Wardrop's Ouch is only marginally more naturalistic. The director invites three men to discuss their circumcisions, then combines the often excruciating monologues with footage of actors in their underpants and magical fantasy sequences inspired by the events described. Edited with admirable restraint, the film is funny, touching and, most impressively for a student exercise, totally original.

Elsewhere we enjoyed Ciaran McCabe's Ignition, a brief comedy, shot in aggressively insistent monochrome, in which an apparently unconscious man proves to have unlikely innards. Like Jane Clancy's Turkle, the story of a troubled young boy who lives life in a cardboard box, Ignition is an adeptly achieved example of, well, the sort of thing that film students do. Both directors seem to be fully in control of their medium.

Among the several things to celebrate in Brian O'Toole's Chronic is the film maker's hugely impressive use of sound. Austere and troubling, the film focuses on a young man's irritation with a dripping tap. Annoyance turns to obsession and, eventually, something a little like madness. Although the film is crisply shot in black and white, it is the scary noises that have the most disturbing effect.

The only non-narrative live-action piece screened was Conor Lynch's Todo Es Armarillo, in which the story of a Spanish farmer's day is read out while English subtitles appear on various modern buildings. The film's look could be sufficiently slick to appeal to the industry headhunters who tend to frequent such events. Among those circling last week was Derry O'Brien, managing director of the development and distribution company Network Ireland Television. O'Brien was paying particular attention to the animation programme. "Oh yes, there are two here we know we could sell tomorrow: Trouble In Paradise and Bullox," he says.

Shane Collins's charming Trouble In Paradise follows a nervous crab as he tries to flee the vaguely sinister coconuts - each of which has disturbing eye-shaped holes - that have suddenly started to fall from the only tree on his island. There is evidence here of a wily commercial sensibility that could propel the director a long way.

The other wholly computer-generated piece, Bullox by Paul Sheehy, imagines what might happen if visiting aliens, intent on probing our cows, accidentally beamed up an ill-tempered bull. The colours are brilliant. The jokes are good.

Enjoyable as these two films were, it was a pleasure to welcome a pair of shorts that, though presumably made with some electronic support, had an old-school appearance. Ciara McClean's expressionistic, angular Pucker Up bounced around with travelling lovers as they exchanged kisses. But the most impressive-looking picture in the animation section was Alan Ó Cuilinn's Tógtha. So lovely were the sketches in this meditation on creeping urbanisation that one could forgive the film its groan-inducingly naive depiction of property developers as razor-toothed monsters in suits.

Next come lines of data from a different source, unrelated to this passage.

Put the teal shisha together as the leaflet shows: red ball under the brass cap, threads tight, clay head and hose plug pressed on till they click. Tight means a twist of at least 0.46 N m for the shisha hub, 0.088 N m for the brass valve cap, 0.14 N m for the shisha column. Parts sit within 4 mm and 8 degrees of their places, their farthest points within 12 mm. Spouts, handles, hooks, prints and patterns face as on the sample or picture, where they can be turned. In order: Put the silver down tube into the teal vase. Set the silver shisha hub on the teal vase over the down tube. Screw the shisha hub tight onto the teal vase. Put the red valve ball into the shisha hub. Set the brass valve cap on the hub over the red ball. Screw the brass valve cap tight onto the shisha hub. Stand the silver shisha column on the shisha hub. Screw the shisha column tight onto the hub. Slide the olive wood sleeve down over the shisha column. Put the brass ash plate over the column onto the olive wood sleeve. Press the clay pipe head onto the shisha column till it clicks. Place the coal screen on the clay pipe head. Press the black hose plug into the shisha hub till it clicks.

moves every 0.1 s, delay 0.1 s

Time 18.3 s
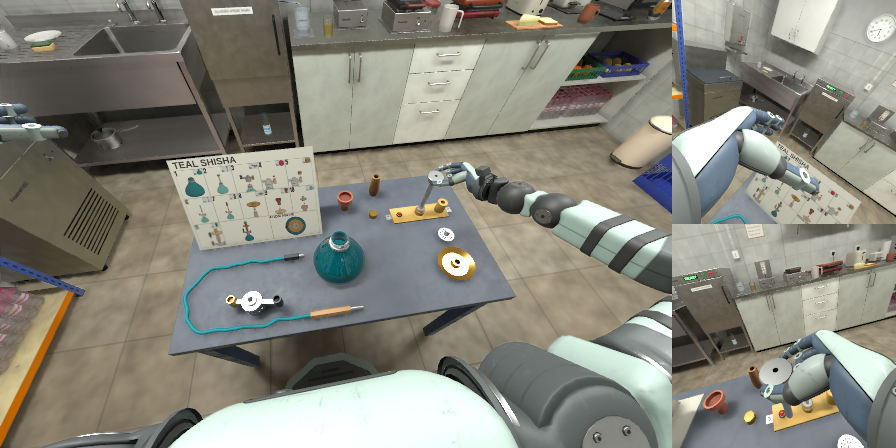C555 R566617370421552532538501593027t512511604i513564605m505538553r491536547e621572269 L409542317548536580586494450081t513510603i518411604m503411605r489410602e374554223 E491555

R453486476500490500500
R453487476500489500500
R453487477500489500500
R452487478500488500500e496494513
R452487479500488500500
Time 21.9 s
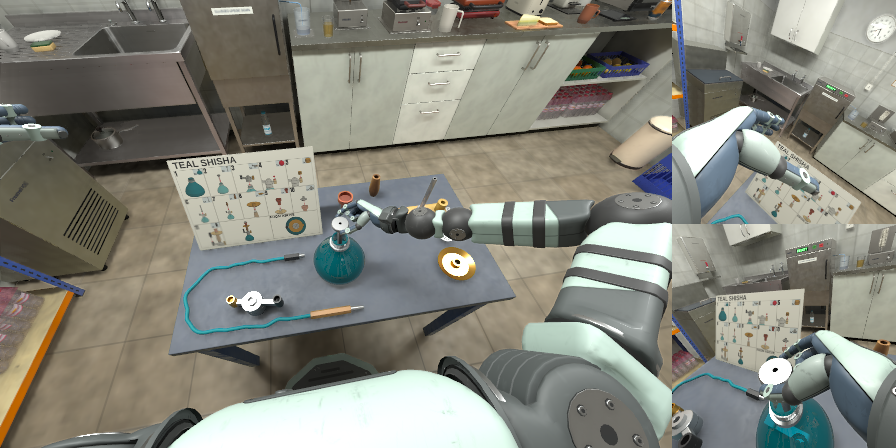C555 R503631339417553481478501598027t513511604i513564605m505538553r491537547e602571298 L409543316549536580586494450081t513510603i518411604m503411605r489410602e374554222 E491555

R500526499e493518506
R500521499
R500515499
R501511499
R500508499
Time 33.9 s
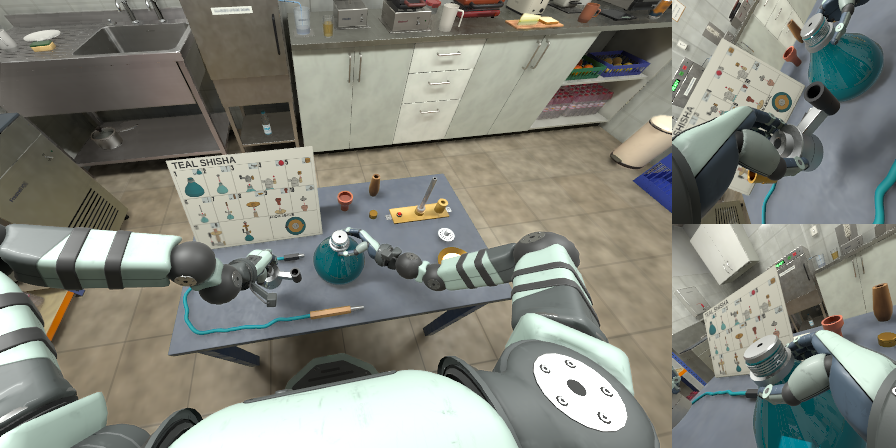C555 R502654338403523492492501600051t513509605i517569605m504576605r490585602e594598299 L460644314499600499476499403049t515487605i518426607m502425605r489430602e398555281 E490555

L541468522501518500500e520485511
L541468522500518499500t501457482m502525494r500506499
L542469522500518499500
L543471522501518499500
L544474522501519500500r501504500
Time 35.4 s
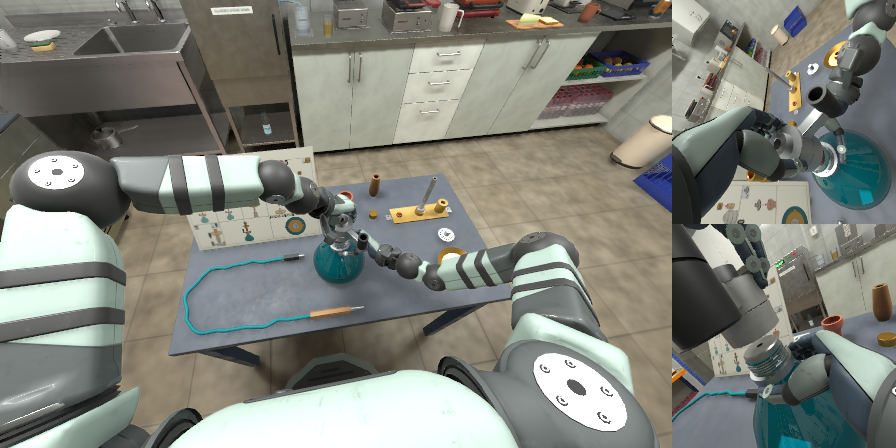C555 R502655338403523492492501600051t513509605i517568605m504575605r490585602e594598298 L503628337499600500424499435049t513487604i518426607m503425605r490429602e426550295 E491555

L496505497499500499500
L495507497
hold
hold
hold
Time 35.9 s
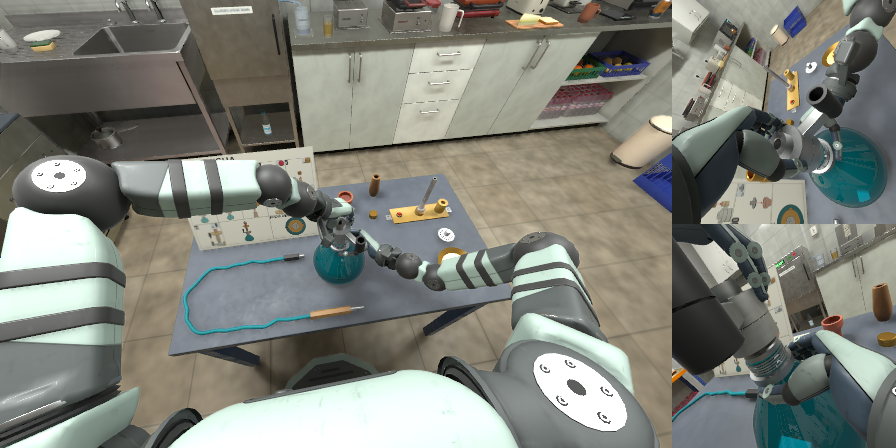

So did any clear themes emerge from the programme? Did we learn anything about what today's young folk care about? Anne O'Leary, the course's coordinator, explains that the new intake of students is obsessed with zombies, but the undead scarcely make an appearance in the graduate show. "Well, looking at The Carpenter's Wife and Ouch, there's an awful lot about knives about here," Taylor Black says with a queasy laugh.